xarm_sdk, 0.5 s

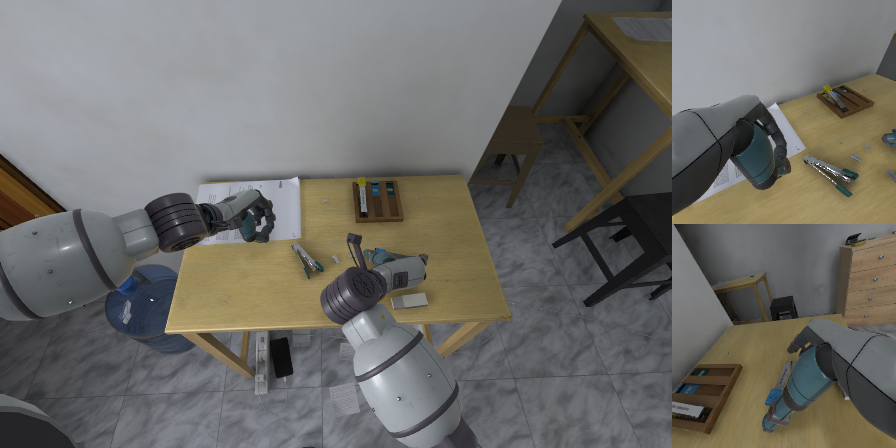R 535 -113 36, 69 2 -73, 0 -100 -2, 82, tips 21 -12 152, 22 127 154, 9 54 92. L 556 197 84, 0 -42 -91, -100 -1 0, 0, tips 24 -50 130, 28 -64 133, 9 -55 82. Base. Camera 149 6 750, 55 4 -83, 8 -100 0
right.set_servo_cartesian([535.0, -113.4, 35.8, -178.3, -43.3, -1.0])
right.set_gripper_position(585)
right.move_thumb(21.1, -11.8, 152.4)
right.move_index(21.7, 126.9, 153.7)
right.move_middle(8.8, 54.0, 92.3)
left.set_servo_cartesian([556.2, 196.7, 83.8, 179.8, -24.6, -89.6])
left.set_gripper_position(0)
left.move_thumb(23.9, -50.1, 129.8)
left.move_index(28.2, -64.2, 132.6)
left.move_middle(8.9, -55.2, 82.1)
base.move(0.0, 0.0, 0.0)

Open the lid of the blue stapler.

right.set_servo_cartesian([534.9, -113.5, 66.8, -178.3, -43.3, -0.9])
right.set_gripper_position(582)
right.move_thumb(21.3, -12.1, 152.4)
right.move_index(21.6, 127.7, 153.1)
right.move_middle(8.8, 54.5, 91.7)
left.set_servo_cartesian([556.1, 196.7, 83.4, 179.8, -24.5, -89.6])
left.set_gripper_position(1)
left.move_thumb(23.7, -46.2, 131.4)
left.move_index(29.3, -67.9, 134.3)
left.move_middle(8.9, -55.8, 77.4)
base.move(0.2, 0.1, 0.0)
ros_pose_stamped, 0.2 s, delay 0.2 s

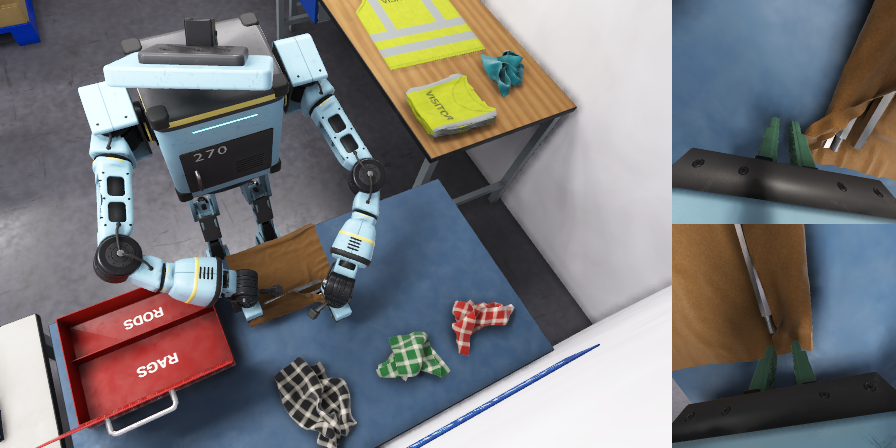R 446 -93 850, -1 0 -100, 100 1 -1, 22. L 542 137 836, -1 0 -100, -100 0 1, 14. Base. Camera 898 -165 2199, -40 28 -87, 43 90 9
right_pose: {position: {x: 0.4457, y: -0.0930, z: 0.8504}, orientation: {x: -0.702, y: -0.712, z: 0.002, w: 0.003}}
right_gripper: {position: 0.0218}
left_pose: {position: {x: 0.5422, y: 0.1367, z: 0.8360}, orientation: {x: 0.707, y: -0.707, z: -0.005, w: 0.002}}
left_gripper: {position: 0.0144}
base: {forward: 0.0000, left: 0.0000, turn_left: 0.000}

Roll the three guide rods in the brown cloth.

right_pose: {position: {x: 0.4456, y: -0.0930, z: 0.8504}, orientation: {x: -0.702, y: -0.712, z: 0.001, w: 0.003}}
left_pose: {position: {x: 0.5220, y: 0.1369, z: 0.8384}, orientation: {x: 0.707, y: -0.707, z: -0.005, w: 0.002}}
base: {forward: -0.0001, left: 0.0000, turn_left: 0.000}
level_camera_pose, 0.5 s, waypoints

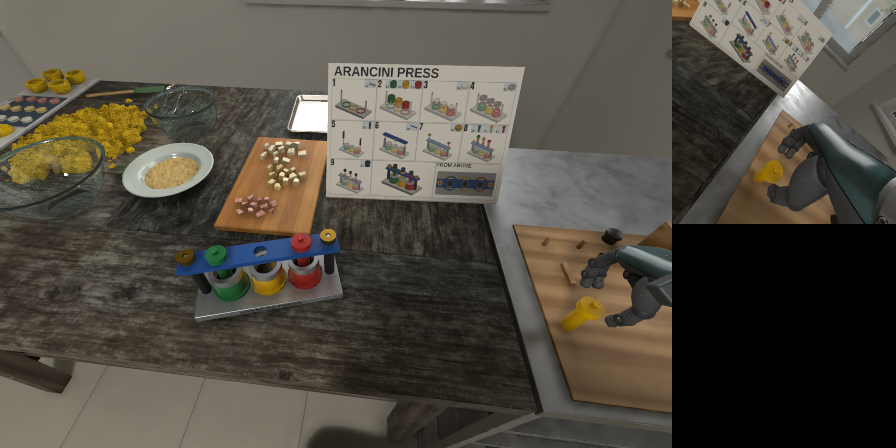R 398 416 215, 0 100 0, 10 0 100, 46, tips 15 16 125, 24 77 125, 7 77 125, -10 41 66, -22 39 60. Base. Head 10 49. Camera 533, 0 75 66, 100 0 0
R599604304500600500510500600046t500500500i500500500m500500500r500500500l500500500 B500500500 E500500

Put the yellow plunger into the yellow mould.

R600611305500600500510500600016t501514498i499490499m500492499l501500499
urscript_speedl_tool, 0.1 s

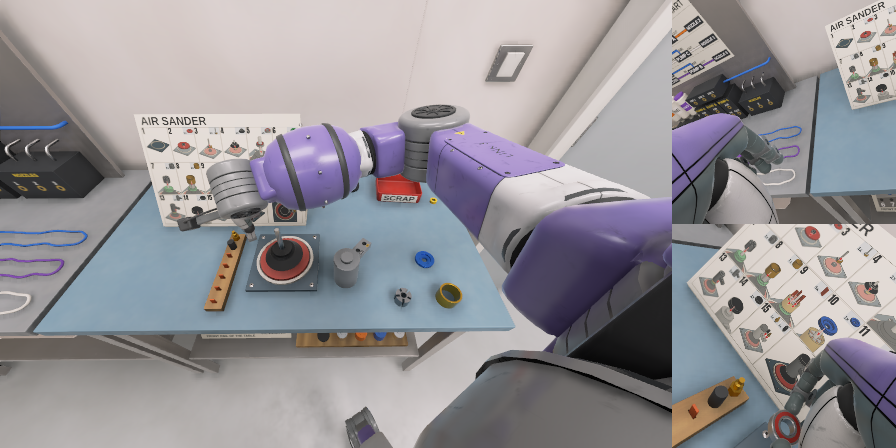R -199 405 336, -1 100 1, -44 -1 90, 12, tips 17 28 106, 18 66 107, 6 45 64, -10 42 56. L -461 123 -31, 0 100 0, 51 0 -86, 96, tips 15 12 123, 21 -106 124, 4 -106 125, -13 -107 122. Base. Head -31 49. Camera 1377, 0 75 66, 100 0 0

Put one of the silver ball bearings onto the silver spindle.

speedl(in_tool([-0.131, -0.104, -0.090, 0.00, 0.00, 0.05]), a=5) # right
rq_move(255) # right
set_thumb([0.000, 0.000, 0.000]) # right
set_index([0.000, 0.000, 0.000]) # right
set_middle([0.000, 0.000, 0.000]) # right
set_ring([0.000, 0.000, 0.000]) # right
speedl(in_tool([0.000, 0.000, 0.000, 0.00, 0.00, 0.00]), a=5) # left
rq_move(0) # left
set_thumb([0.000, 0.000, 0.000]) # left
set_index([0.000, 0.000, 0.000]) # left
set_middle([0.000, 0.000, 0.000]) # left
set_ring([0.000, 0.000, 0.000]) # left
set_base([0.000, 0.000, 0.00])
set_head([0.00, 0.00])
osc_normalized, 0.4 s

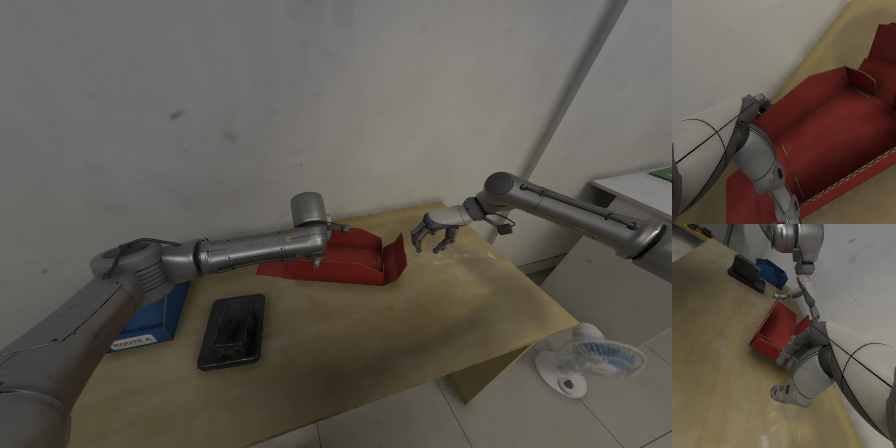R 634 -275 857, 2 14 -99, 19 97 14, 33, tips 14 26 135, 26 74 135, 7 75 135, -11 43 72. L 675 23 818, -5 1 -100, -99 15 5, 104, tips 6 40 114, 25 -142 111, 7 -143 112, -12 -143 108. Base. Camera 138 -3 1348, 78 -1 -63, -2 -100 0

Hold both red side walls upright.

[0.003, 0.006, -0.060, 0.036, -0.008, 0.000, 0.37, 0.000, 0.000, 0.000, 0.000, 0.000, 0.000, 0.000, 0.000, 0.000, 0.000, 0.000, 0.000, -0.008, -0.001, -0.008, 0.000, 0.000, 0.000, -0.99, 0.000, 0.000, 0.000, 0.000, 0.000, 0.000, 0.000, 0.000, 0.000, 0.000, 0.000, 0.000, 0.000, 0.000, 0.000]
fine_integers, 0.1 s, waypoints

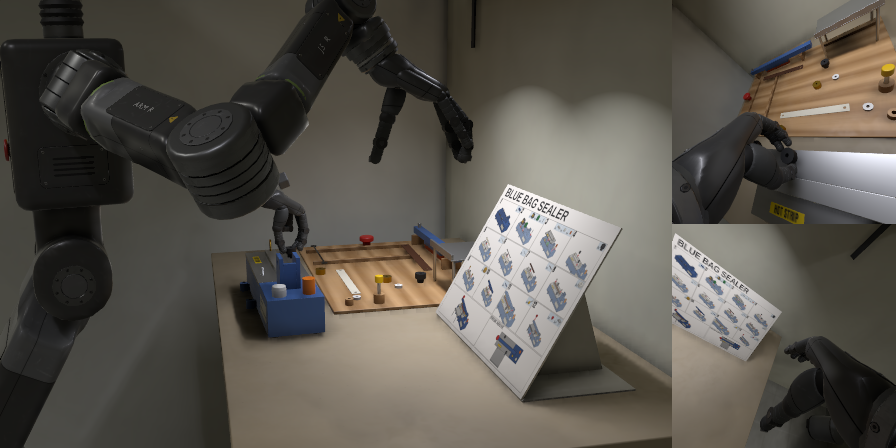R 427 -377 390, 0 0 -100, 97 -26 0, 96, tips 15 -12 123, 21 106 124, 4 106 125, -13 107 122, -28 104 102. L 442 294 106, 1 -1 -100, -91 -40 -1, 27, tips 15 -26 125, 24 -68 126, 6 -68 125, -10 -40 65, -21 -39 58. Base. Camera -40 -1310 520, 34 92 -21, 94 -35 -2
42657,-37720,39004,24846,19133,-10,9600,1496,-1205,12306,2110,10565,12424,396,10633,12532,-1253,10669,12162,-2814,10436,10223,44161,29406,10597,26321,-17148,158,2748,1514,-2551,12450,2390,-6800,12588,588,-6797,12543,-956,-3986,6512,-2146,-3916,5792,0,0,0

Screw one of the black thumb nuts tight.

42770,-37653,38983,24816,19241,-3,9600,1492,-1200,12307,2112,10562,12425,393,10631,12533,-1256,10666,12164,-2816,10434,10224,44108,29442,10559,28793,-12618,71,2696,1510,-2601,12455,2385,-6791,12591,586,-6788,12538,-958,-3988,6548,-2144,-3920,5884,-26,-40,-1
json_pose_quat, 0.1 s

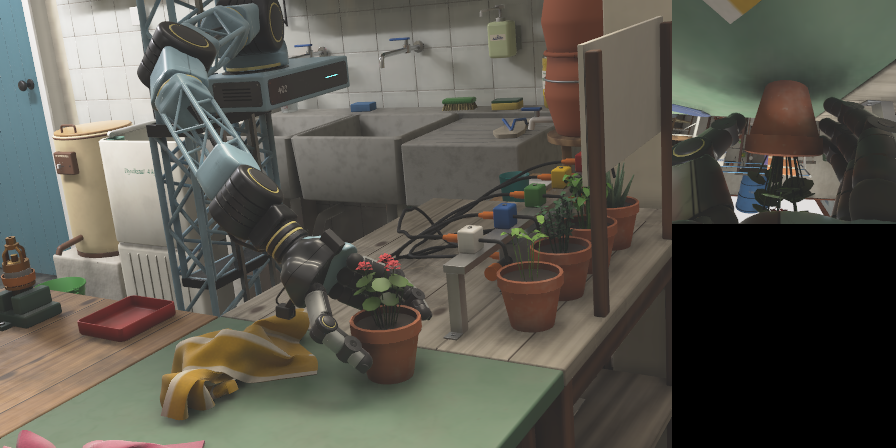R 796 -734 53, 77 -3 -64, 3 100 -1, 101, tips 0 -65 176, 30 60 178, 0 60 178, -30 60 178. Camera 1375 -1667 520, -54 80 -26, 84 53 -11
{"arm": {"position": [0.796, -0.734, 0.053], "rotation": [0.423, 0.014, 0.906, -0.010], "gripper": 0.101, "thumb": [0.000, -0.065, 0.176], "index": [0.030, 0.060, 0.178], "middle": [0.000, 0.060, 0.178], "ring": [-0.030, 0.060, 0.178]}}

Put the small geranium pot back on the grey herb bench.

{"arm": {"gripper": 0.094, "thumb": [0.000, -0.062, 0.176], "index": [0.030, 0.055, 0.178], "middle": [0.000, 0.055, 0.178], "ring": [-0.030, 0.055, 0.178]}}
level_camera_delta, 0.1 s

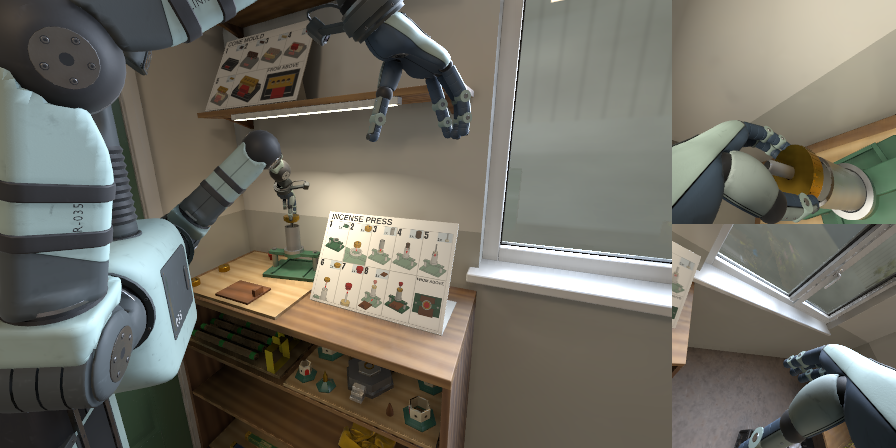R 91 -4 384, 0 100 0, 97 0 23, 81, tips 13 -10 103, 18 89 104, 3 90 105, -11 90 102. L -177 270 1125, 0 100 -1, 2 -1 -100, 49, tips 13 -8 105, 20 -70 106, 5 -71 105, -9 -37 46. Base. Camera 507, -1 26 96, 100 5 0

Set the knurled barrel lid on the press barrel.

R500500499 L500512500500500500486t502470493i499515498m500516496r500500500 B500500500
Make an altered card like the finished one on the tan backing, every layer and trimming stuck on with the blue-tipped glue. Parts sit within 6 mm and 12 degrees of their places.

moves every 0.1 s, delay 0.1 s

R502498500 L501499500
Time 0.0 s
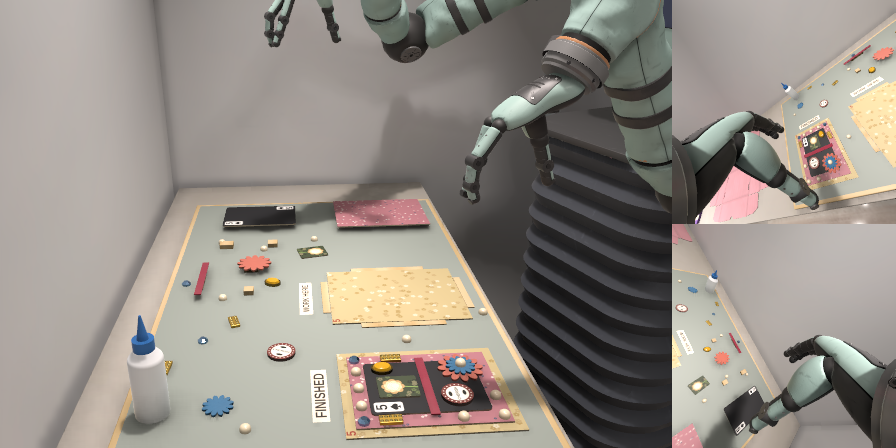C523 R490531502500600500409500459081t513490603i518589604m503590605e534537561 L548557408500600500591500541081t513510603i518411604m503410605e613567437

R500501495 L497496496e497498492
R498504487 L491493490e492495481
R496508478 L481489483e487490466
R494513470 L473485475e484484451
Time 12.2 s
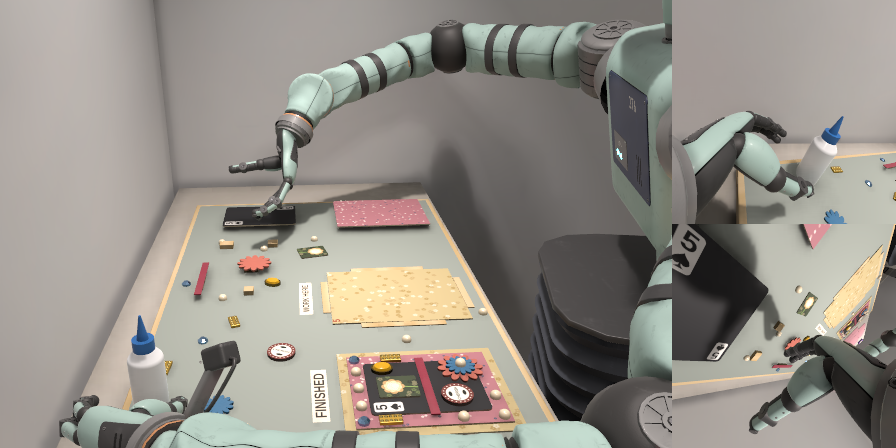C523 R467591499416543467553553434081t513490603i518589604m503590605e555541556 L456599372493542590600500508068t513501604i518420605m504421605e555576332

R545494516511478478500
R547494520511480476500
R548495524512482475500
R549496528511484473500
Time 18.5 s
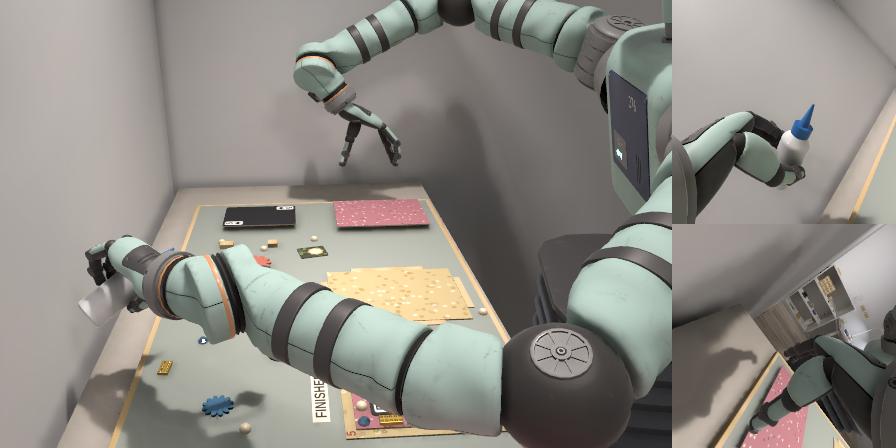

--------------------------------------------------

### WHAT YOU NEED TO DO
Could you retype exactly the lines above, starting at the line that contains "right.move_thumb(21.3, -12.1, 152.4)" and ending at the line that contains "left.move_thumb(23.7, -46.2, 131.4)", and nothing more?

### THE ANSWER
right.move_thumb(21.3, -12.1, 152.4)
right.move_index(21.6, 127.7, 153.1)
right.move_middle(8.8, 54.5, 91.7)
left.set_servo_cartesian([556.1, 196.7, 83.4, 179.8, -24.5, -89.6])
left.set_gripper_position(1)
left.move_thumb(23.7, -46.2, 131.4)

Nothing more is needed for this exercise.